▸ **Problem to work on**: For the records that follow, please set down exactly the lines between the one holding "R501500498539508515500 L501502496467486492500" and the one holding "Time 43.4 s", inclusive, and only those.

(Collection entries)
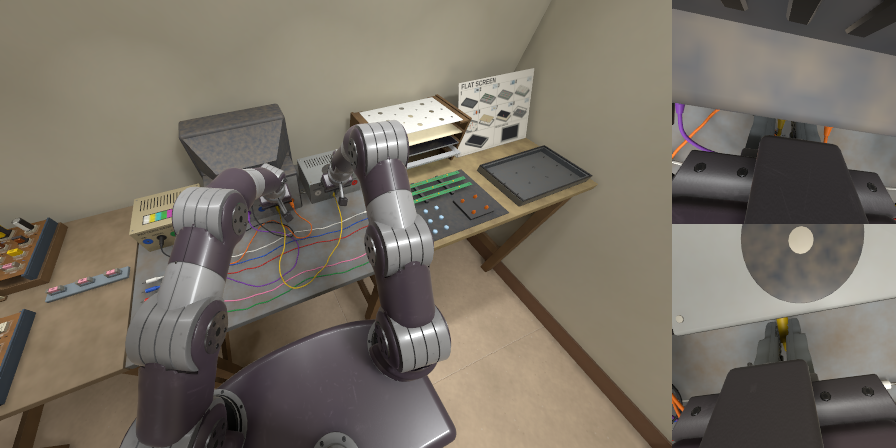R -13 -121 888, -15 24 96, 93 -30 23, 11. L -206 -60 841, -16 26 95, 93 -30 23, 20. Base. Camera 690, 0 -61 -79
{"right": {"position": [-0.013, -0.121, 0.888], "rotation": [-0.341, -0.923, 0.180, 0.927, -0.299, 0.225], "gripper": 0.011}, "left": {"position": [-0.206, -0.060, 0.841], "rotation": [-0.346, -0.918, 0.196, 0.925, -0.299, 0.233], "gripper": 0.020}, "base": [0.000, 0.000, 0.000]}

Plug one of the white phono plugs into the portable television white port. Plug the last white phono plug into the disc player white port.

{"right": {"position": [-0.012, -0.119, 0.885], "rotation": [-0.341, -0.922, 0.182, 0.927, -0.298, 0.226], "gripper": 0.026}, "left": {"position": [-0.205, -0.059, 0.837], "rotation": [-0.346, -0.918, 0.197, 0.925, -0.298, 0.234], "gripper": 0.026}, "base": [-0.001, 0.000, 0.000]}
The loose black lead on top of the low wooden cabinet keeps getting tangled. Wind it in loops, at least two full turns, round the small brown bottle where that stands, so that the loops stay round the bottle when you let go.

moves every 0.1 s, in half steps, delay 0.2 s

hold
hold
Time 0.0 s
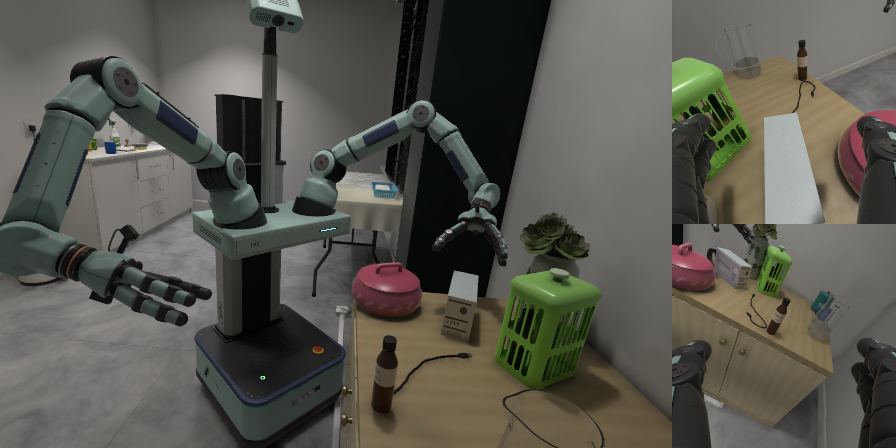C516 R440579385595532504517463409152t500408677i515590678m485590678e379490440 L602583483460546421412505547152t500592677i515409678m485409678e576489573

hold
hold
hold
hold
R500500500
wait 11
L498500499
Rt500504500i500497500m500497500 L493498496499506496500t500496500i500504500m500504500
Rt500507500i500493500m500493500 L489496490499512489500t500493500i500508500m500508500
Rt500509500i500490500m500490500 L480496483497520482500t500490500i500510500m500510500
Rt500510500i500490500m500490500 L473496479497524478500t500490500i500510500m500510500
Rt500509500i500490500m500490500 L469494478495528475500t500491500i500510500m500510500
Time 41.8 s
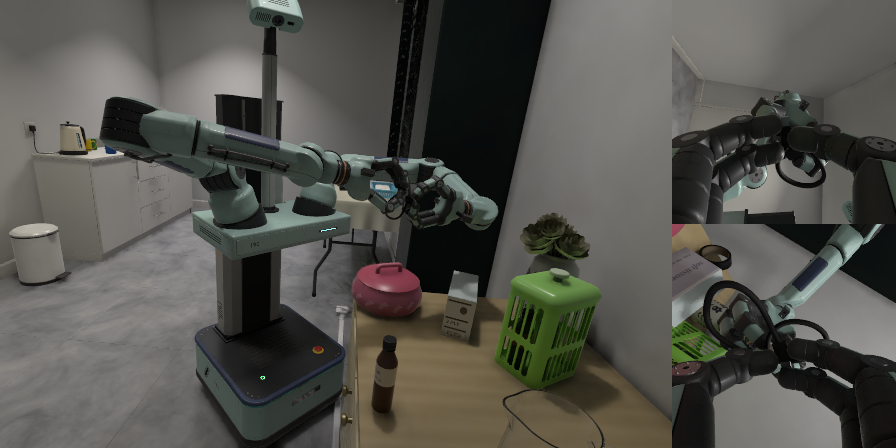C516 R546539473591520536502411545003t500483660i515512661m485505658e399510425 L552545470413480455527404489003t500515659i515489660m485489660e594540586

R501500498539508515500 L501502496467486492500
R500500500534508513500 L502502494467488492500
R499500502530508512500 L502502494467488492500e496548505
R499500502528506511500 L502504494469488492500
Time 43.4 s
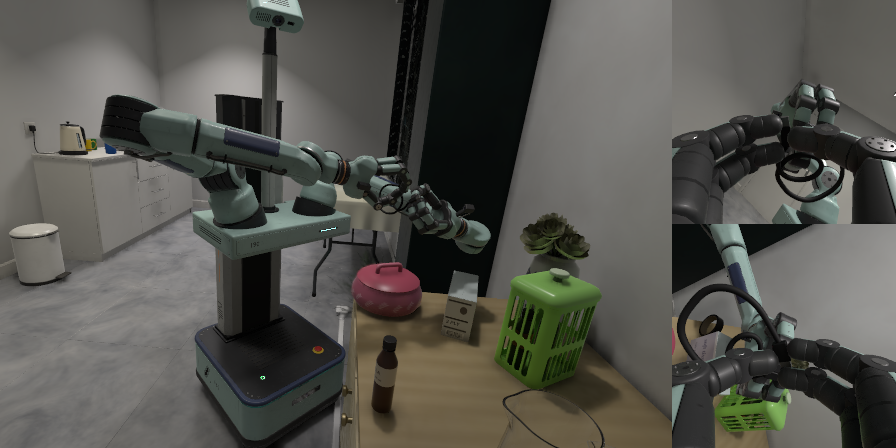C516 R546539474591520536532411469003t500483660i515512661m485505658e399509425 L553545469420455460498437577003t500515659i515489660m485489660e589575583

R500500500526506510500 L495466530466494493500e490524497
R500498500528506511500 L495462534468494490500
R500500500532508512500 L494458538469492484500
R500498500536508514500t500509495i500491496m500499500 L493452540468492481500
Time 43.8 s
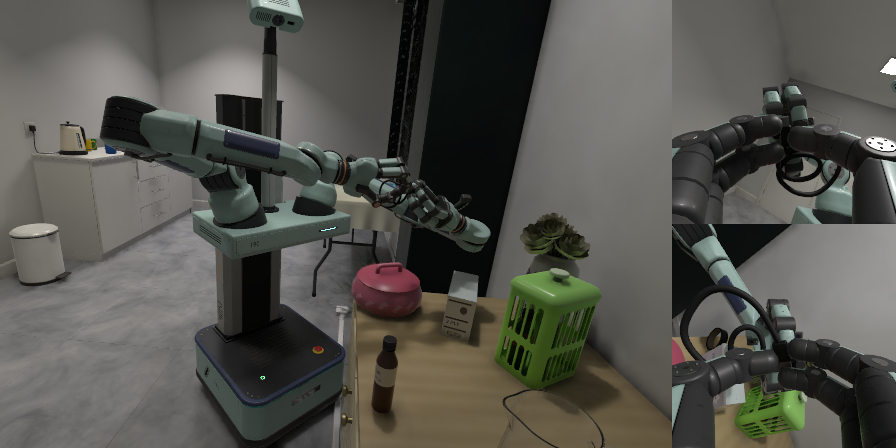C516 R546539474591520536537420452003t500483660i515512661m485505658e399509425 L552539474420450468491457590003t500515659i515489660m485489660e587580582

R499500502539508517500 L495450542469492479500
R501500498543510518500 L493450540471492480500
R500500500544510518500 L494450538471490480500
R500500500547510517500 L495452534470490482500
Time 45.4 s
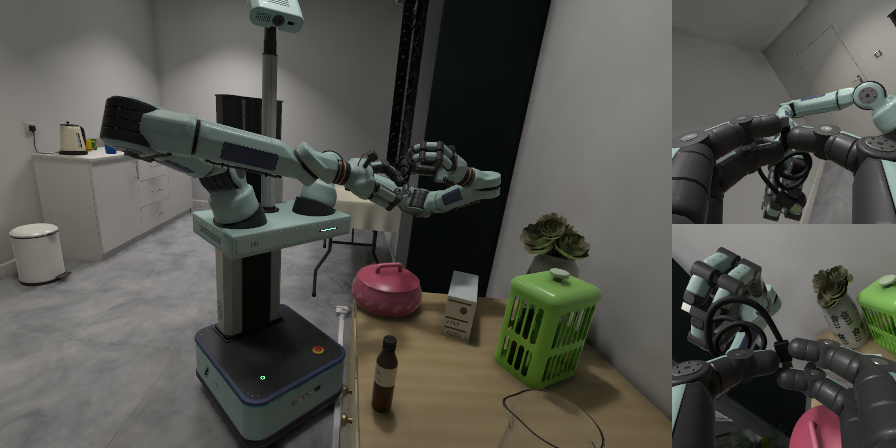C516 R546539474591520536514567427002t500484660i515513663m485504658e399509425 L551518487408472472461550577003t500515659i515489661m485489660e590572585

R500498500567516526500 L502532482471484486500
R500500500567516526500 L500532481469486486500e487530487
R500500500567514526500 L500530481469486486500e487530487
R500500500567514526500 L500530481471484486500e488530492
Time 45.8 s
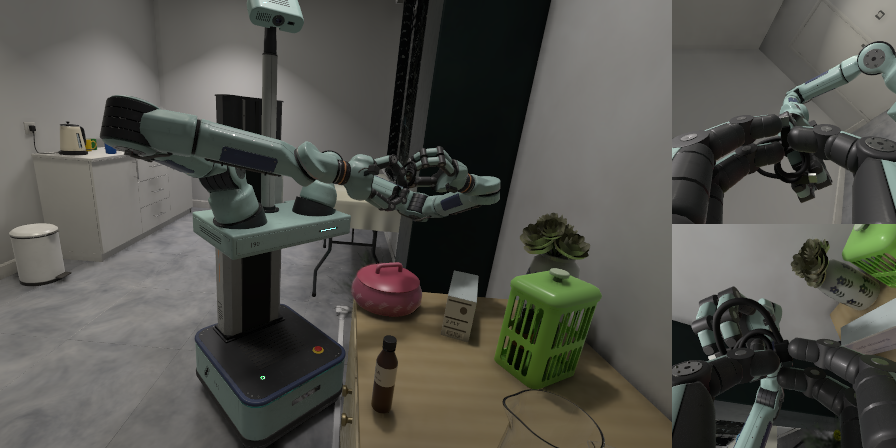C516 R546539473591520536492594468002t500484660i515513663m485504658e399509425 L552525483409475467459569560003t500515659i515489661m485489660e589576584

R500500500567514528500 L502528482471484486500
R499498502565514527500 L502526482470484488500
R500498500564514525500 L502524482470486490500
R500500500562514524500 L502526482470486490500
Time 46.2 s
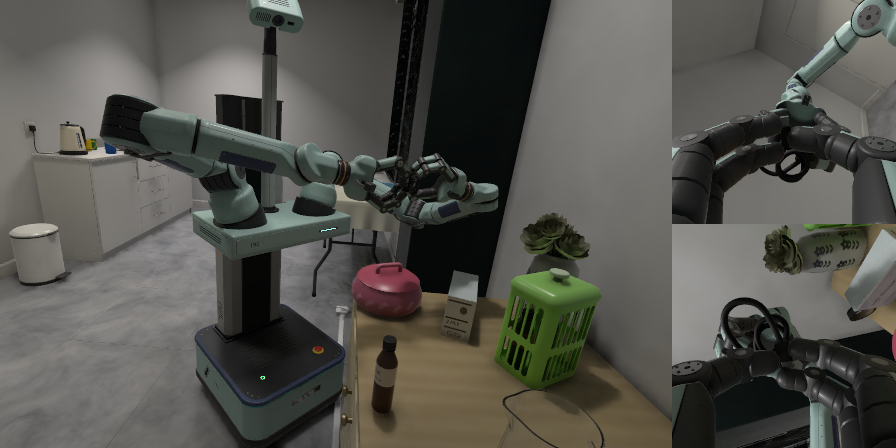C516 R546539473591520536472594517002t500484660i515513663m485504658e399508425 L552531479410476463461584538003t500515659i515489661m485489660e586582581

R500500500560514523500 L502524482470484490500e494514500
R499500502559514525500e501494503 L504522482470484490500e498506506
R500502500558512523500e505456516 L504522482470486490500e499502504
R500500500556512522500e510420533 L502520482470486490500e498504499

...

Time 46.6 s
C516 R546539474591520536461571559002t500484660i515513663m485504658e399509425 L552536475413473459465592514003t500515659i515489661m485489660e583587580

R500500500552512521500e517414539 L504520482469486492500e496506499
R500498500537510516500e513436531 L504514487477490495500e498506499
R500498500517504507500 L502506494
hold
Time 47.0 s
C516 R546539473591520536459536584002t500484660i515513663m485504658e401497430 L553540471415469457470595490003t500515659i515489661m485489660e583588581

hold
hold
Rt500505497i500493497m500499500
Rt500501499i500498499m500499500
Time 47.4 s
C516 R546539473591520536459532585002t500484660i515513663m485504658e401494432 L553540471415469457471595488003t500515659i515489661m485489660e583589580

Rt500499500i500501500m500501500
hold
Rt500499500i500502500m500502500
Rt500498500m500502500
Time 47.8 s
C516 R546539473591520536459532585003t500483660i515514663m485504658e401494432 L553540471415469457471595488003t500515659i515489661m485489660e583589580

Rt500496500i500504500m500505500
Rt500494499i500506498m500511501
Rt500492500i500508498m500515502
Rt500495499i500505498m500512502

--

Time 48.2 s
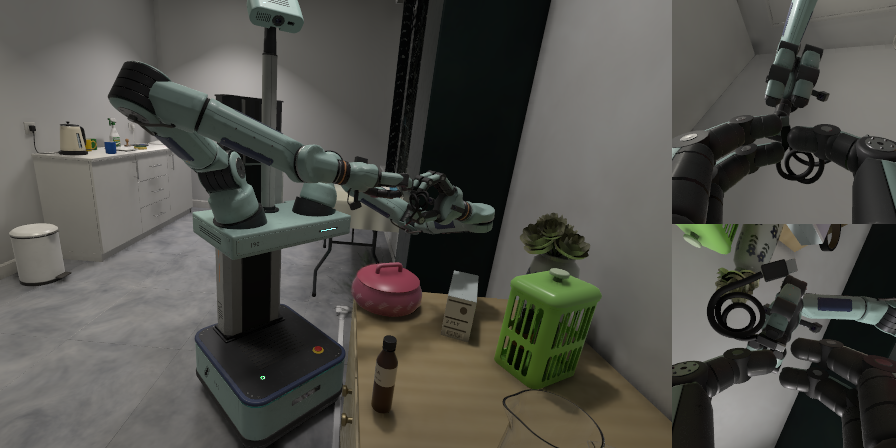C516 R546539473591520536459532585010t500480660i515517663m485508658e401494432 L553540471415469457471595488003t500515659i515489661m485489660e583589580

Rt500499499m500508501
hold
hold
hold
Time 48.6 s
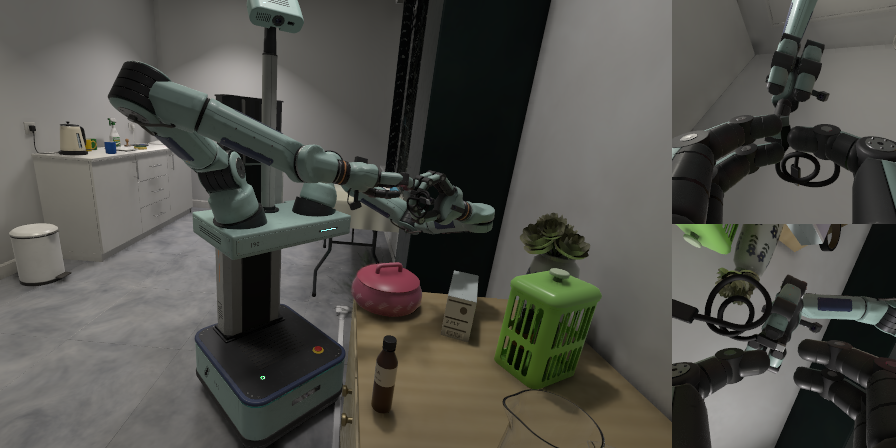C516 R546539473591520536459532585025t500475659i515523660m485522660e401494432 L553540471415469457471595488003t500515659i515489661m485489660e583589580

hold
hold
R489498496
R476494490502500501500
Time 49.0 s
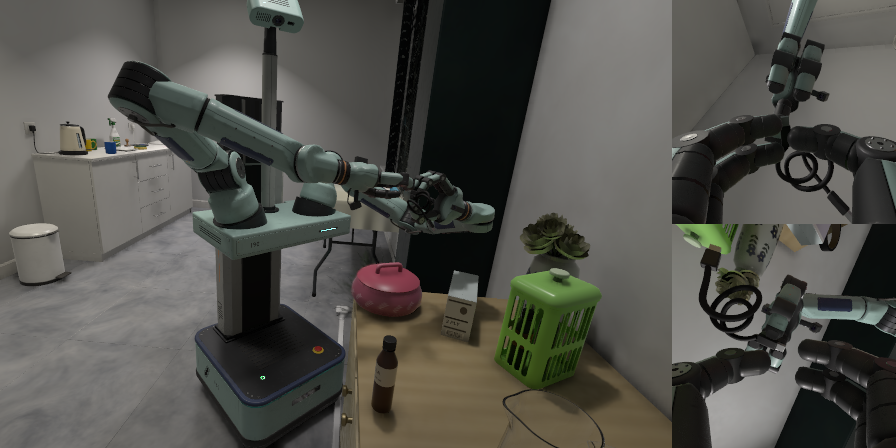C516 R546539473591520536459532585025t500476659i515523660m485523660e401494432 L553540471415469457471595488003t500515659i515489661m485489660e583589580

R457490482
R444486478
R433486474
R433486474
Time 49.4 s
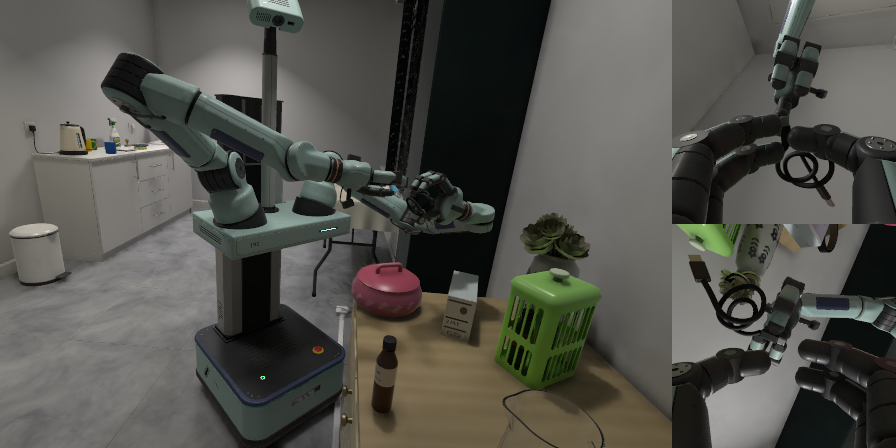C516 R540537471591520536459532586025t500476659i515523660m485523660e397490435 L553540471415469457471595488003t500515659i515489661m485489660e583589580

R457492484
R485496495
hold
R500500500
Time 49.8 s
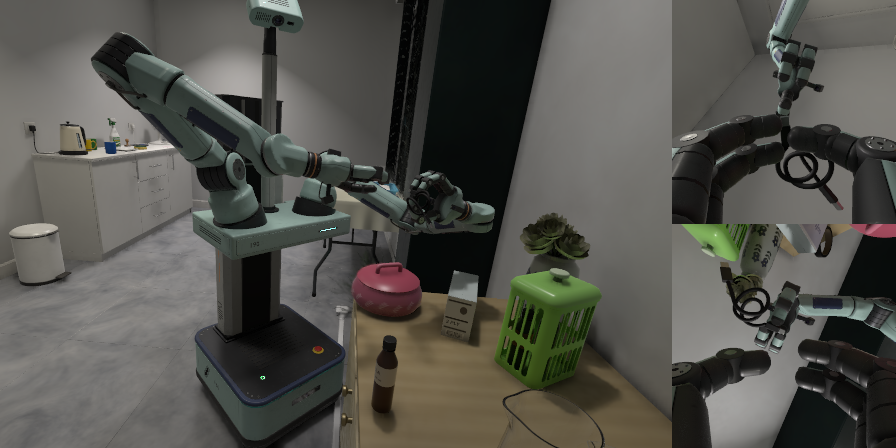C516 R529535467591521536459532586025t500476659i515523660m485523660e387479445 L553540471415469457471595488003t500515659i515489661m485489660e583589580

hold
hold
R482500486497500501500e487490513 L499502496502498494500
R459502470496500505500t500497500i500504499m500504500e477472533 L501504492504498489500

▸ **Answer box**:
R501500498539508515500 L501502496467486492500
R500500500534508513500 L502502494467488492500
R499500502530508512500 L502502494467488492500e496548505
R499500502528506511500 L502504494469488492500
Time 43.4 s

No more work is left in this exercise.